Aposentadoria especial: como o PPP e o LTCAT provam a insalubridade

Direito Previdenciário · Aposentadoria Especial · Atendimento na Serra/ES · Atualizado em agosto de 2026

Trabalhadores em ambiente industrial, situação típica de exposição a agentes nocivos

Existe uma frase que quase todo trabalhador de indústria já ouviu no balcão do INSS: "seu PPP não comprova exposição". Ela não significa que você não esteve exposto. Significa que o papel que a empresa emitiu — em geral às pressas, no dia da rescisão, por alguém do RH que nunca pisou no chão de fábrica — não descreveu direito o que você fazia.
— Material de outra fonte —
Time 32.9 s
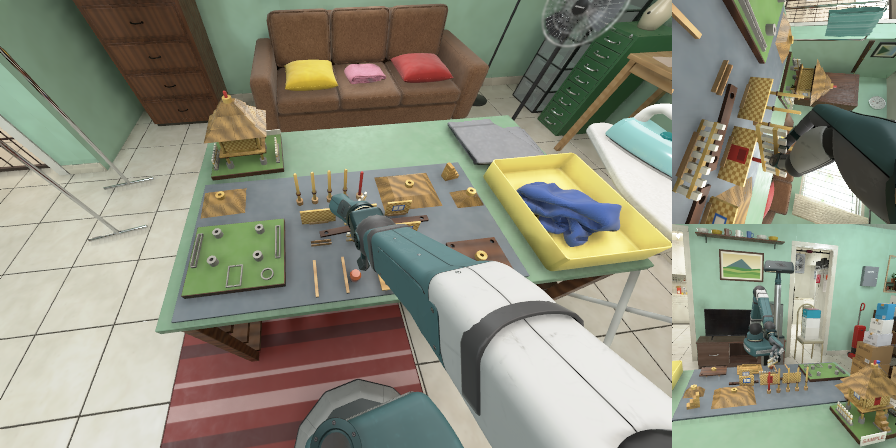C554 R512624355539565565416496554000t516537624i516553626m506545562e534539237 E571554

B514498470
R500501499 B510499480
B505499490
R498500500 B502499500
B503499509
A aposentadoria especial é, mais do que qualquer outro benefício, uma disputa documental e técnica. Quem entende as regras de cada período consegue recuperar anos que o INSS lançou como tempo comum.
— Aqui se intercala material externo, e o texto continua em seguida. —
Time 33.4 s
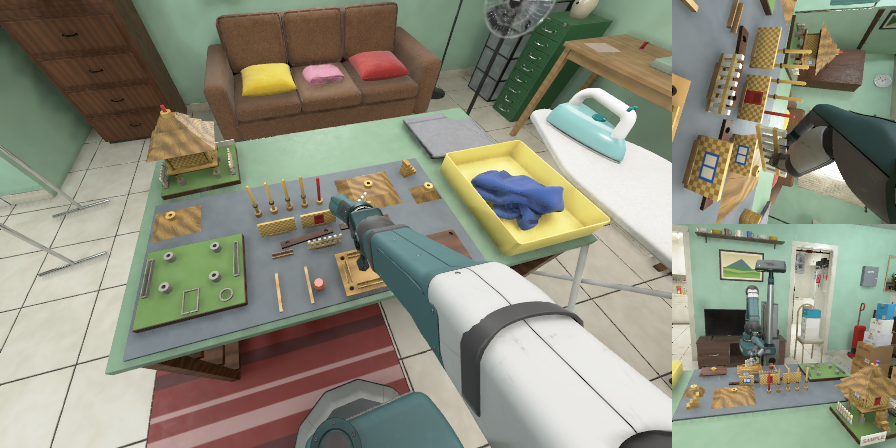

O que é a aposentadoria especial hoje

É o benefício de quem trabalhou exposto de forma habitual e permanente a agentes nocivos — químicos, físicos ou biológicos. Conforme o grau de nocividade, o tempo exigido é de 15, 20 ou 25 anos de atividade especial.

A Emenda Constitucional 103/2019 acrescentou idade mínima para quem se filiou depois de 13 de novembro de 2019: 55 anos para os casos de 15 anos de exposição, 58 anos para 20 anos e 60 anos para 25 anos. Quem já era filiado antes disso entra na regra de transição por pontos, somando idade e tempo de contribuição: 66, 76 ou 86 pontos, conforme o grupo, sempre com o tempo mínimo de exposição cumprido.
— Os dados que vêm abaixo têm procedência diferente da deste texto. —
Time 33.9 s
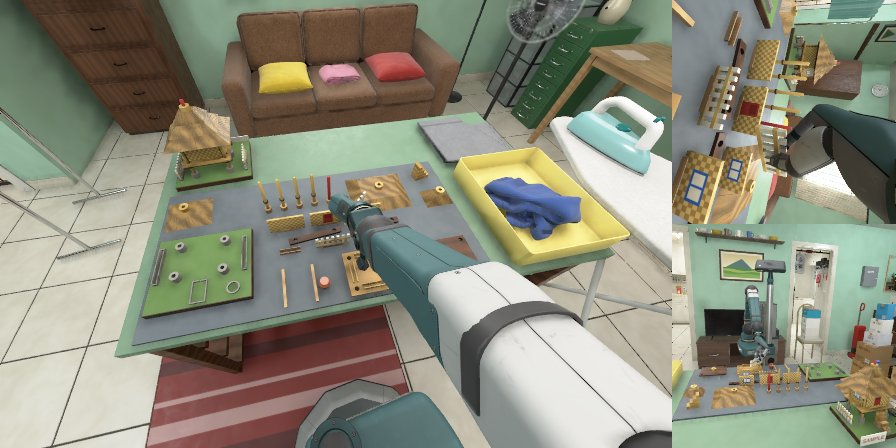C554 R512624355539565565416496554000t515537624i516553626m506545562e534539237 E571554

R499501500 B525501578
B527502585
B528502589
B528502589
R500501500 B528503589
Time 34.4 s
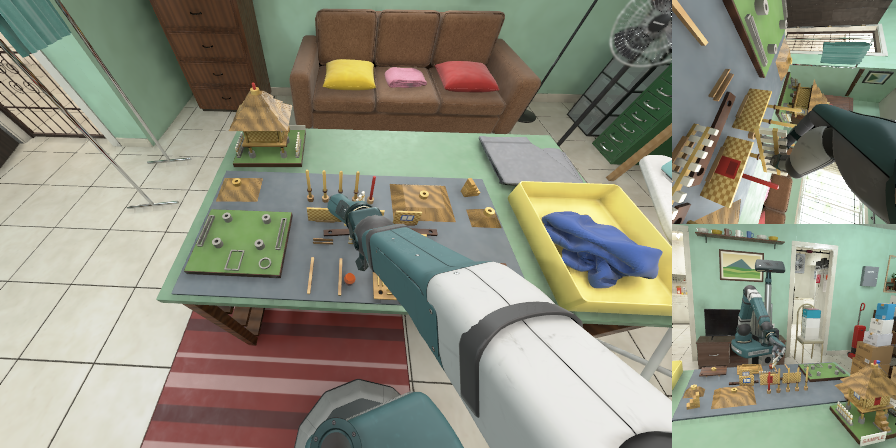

O cálculo também mudou. No lugar dos 100% da média das 80% maiores contribuições, aplica-se 60% da média de todos os salários de contribuição desde julho de 1994, com acréscimo de 2 pontos percentuais por ano de contribuição que exceder 20 anos, no caso dos homens, e 15 anos, no caso das mulheres. Na prática, quem tem carreira longa recupera boa parte da diferença; quem tem carreira curta sente a queda.

Outro ponto: a conversão de tempo especial em comum, com fator 1,4 para homens e 1,2 para mulheres, só vale para períodos trabalhados até 13 de novembro de 2019. Depois disso, o tempo especial não converte mais — mas o que já foi trabalhado antes continua convertendo, e isso muitas vezes antecipa uma aposentadoria comum em vários anos.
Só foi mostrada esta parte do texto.